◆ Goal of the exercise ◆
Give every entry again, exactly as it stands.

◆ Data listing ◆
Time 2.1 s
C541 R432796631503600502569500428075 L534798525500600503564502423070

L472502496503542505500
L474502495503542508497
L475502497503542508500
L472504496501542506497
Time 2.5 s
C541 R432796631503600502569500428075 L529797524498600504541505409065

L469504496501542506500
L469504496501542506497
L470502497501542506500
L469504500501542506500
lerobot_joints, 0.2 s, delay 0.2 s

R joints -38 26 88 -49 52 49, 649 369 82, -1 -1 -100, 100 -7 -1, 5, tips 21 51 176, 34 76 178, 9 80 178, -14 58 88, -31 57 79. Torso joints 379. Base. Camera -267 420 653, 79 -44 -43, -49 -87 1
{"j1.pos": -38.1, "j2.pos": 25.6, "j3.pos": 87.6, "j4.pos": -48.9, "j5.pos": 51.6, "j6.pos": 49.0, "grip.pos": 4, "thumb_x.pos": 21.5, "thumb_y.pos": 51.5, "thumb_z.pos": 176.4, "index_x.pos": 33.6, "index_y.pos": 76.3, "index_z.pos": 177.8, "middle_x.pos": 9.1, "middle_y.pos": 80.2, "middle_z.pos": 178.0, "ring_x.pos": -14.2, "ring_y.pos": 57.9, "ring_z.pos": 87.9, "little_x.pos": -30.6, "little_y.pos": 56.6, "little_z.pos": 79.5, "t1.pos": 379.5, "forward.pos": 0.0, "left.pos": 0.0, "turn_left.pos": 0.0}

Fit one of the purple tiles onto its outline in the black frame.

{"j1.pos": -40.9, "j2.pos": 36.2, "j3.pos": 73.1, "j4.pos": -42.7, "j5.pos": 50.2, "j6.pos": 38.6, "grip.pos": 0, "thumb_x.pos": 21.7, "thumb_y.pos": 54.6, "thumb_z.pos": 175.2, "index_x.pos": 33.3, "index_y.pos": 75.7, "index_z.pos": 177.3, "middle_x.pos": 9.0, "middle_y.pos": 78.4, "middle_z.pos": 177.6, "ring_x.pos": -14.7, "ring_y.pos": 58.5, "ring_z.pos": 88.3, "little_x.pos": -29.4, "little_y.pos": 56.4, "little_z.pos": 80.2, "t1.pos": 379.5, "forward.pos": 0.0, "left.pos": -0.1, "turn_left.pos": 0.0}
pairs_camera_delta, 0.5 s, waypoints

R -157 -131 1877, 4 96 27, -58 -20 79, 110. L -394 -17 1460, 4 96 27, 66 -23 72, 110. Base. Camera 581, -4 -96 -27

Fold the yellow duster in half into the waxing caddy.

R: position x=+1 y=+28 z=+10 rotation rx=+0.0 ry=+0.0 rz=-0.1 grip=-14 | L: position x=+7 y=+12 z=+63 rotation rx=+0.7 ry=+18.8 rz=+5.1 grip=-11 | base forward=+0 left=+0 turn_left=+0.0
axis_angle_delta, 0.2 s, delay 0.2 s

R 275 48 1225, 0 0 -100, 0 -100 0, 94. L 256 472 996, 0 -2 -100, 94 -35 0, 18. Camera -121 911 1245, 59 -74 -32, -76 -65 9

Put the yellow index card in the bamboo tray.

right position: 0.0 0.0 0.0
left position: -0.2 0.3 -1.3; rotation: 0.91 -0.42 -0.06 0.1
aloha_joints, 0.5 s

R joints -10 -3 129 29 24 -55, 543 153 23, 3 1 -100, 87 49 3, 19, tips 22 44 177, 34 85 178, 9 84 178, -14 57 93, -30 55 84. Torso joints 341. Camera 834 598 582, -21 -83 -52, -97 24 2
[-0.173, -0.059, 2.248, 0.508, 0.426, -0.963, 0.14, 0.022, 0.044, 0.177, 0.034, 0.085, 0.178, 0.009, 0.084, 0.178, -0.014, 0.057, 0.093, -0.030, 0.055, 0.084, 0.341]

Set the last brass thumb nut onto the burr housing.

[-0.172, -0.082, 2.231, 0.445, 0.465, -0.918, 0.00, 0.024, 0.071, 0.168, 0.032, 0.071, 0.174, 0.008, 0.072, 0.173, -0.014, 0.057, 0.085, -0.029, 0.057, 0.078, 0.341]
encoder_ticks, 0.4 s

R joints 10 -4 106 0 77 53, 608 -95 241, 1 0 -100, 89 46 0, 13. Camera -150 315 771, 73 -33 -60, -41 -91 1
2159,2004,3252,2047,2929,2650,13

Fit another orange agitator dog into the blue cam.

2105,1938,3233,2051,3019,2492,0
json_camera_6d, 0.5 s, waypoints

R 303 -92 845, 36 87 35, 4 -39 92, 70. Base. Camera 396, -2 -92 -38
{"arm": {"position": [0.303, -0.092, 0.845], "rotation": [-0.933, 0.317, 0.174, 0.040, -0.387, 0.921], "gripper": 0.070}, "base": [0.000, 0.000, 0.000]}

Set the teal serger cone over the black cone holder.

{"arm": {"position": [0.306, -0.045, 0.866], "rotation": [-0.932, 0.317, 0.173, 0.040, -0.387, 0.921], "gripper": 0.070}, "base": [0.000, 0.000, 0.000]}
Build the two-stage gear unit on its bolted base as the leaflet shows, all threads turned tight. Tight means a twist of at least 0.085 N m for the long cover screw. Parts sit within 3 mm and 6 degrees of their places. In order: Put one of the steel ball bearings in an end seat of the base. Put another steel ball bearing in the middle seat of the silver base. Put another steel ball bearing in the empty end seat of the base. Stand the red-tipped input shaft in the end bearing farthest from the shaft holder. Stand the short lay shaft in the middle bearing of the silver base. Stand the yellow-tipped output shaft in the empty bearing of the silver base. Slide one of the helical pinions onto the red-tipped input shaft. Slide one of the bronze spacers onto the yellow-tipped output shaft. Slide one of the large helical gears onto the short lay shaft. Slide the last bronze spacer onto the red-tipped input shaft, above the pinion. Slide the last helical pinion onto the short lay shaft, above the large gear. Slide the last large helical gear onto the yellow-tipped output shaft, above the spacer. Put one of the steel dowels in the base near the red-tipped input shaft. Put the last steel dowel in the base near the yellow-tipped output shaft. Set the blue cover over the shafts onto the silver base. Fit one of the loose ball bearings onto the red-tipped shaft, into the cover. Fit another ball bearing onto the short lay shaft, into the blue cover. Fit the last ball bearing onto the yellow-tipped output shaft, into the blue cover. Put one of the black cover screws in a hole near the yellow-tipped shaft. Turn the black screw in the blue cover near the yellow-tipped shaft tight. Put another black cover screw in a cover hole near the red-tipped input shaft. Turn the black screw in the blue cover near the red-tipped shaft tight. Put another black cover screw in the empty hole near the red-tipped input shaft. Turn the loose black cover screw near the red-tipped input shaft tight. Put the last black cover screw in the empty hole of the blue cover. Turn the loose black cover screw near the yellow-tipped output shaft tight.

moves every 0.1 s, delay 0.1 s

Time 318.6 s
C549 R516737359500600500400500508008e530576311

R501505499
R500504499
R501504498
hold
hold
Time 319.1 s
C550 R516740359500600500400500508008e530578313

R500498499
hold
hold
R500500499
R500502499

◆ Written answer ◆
Time 2.1 s
C541 R432796631503600502569500428075 L534798525500600503564502423070

L472502496503542505500
L474502495503542508497
L475502497503542508500
L472504496501542506497
Time 2.5 s
C541 R432796631503600502569500428075 L529797524498600504541505409065

L469504496501542506500
L469504496501542506497
L470502497501542506500
L469504500501542506500
lerobot_joints, 0.2 s, delay 0.2 s

R joints -38 26 88 -49 52 49, 649 369 82, -1 -1 -100, 100 -7 -1, 5, tips 21 51 176, 34 76 178, 9 80 178, -14 58 88, -31 57 79. Torso joints 379. Base. Camera -267 420 653, 79 -44 -43, -49 -87 1
{"j1.pos": -38.1, "j2.pos": 25.6, "j3.pos": 87.6, "j4.pos": -48.9, "j5.pos": 51.6, "j6.pos": 49.0, "grip.pos": 4, "thumb_x.pos": 21.5, "thumb_y.pos": 51.5, "thumb_z.pos": 176.4, "index_x.pos": 33.6, "index_y.pos": 76.3, "index_z.pos": 177.8, "middle_x.pos": 9.1, "middle_y.pos": 80.2, "middle_z.pos": 178.0, "ring_x.pos": -14.2, "ring_y.pos": 57.9, "ring_z.pos": 87.9, "little_x.pos": -30.6, "little_y.pos": 56.6, "little_z.pos": 79.5, "t1.pos": 379.5, "forward.pos": 0.0, "left.pos": 0.0, "turn_left.pos": 0.0}

Fit one of the purple tiles onto its outline in the black frame.

{"j1.pos": -40.9, "j2.pos": 36.2, "j3.pos": 73.1, "j4.pos": -42.7, "j5.pos": 50.2, "j6.pos": 38.6, "grip.pos": 0, "thumb_x.pos": 21.7, "thumb_y.pos": 54.6, "thumb_z.pos": 175.2, "index_x.pos": 33.3, "index_y.pos": 75.7, "index_z.pos": 177.3, "middle_x.pos": 9.0, "middle_y.pos": 78.4, "middle_z.pos": 177.6, "ring_x.pos": -14.7, "ring_y.pos": 58.5, "ring_z.pos": 88.3, "little_x.pos": -29.4, "little_y.pos": 56.4, "little_z.pos": 80.2, "t1.pos": 379.5, "forward.pos": 0.0, "left.pos": -0.1, "turn_left.pos": 0.0}
pairs_camera_delta, 0.5 s, waypoints

R -157 -131 1877, 4 96 27, -58 -20 79, 110. L -394 -17 1460, 4 96 27, 66 -23 72, 110. Base. Camera 581, -4 -96 -27

Fold the yellow duster in half into the waxing caddy.

R: position x=+1 y=+28 z=+10 rotation rx=+0.0 ry=+0.0 rz=-0.1 grip=-14 | L: position x=+7 y=+12 z=+63 rotation rx=+0.7 ry=+18.8 rz=+5.1 grip=-11 | base forward=+0 left=+0 turn_left=+0.0
axis_angle_delta, 0.2 s, delay 0.2 s

R 275 48 1225, 0 0 -100, 0 -100 0, 94. L 256 472 996, 0 -2 -100, 94 -35 0, 18. Camera -121 911 1245, 59 -74 -32, -76 -65 9

Put the yellow index card in the bamboo tray.

right position: 0.0 0.0 0.0
left position: -0.2 0.3 -1.3; rotation: 0.91 -0.42 -0.06 0.1
aloha_joints, 0.5 s

R joints -10 -3 129 29 24 -55, 543 153 23, 3 1 -100, 87 49 3, 19, tips 22 44 177, 34 85 178, 9 84 178, -14 57 93, -30 55 84. Torso joints 341. Camera 834 598 582, -21 -83 -52, -97 24 2
[-0.173, -0.059, 2.248, 0.508, 0.426, -0.963, 0.14, 0.022, 0.044, 0.177, 0.034, 0.085, 0.178, 0.009, 0.084, 0.178, -0.014, 0.057, 0.093, -0.030, 0.055, 0.084, 0.341]

Set the last brass thumb nut onto the burr housing.

[-0.172, -0.082, 2.231, 0.445, 0.465, -0.918, 0.00, 0.024, 0.071, 0.168, 0.032, 0.071, 0.174, 0.008, 0.072, 0.173, -0.014, 0.057, 0.085, -0.029, 0.057, 0.078, 0.341]
encoder_ticks, 0.4 s

R joints 10 -4 106 0 77 53, 608 -95 241, 1 0 -100, 89 46 0, 13. Camera -150 315 771, 73 -33 -60, -41 -91 1
2159,2004,3252,2047,2929,2650,13

Fit another orange agitator dog into the blue cam.

2105,1938,3233,2051,3019,2492,0
json_camera_6d, 0.5 s, waypoints

R 303 -92 845, 36 87 35, 4 -39 92, 70. Base. Camera 396, -2 -92 -38
{"arm": {"position": [0.303, -0.092, 0.845], "rotation": [-0.933, 0.317, 0.174, 0.040, -0.387, 0.921], "gripper": 0.070}, "base": [0.000, 0.000, 0.000]}

Set the teal serger cone over the black cone holder.

{"arm": {"position": [0.306, -0.045, 0.866], "rotation": [-0.932, 0.317, 0.173, 0.040, -0.387, 0.921], "gripper": 0.070}, "base": [0.000, 0.000, 0.000]}
Build the two-stage gear unit on its bolted base as the leaflet shows, all threads turned tight. Tight means a twist of at least 0.085 N m for the long cover screw. Parts sit within 3 mm and 6 degrees of their places. In order: Put one of the steel ball bearings in an end seat of the base. Put another steel ball bearing in the middle seat of the silver base. Put another steel ball bearing in the empty end seat of the base. Stand the red-tipped input shaft in the end bearing farthest from the shaft holder. Stand the short lay shaft in the middle bearing of the silver base. Stand the yellow-tipped output shaft in the empty bearing of the silver base. Slide one of the helical pinions onto the red-tipped input shaft. Slide one of the bronze spacers onto the yellow-tipped output shaft. Slide one of the large helical gears onto the short lay shaft. Slide the last bronze spacer onto the red-tipped input shaft, above the pinion. Slide the last helical pinion onto the short lay shaft, above the large gear. Slide the last large helical gear onto the yellow-tipped output shaft, above the spacer. Put one of the steel dowels in the base near the red-tipped input shaft. Put the last steel dowel in the base near the yellow-tipped output shaft. Set the blue cover over the shafts onto the silver base. Fit one of the loose ball bearings onto the red-tipped shaft, into the cover. Fit another ball bearing onto the short lay shaft, into the blue cover. Fit the last ball bearing onto the yellow-tipped output shaft, into the blue cover. Put one of the black cover screws in a hole near the yellow-tipped shaft. Turn the black screw in the blue cover near the yellow-tipped shaft tight. Put another black cover screw in a cover hole near the red-tipped input shaft. Turn the black screw in the blue cover near the red-tipped shaft tight. Put another black cover screw in the empty hole near the red-tipped input shaft. Turn the loose black cover screw near the red-tipped input shaft tight. Put the last black cover screw in the empty hole of the blue cover. Turn the loose black cover screw near the yellow-tipped output shaft tight.

moves every 0.1 s, delay 0.1 s

Time 318.6 s
C549 R516737359500600500400500508008e530576311

R501505499
R500504499
R501504498
hold
hold
Time 319.1 s
C550 R516740359500600500400500508008e530578313

R500498499
hold
hold
R500500499
R500502499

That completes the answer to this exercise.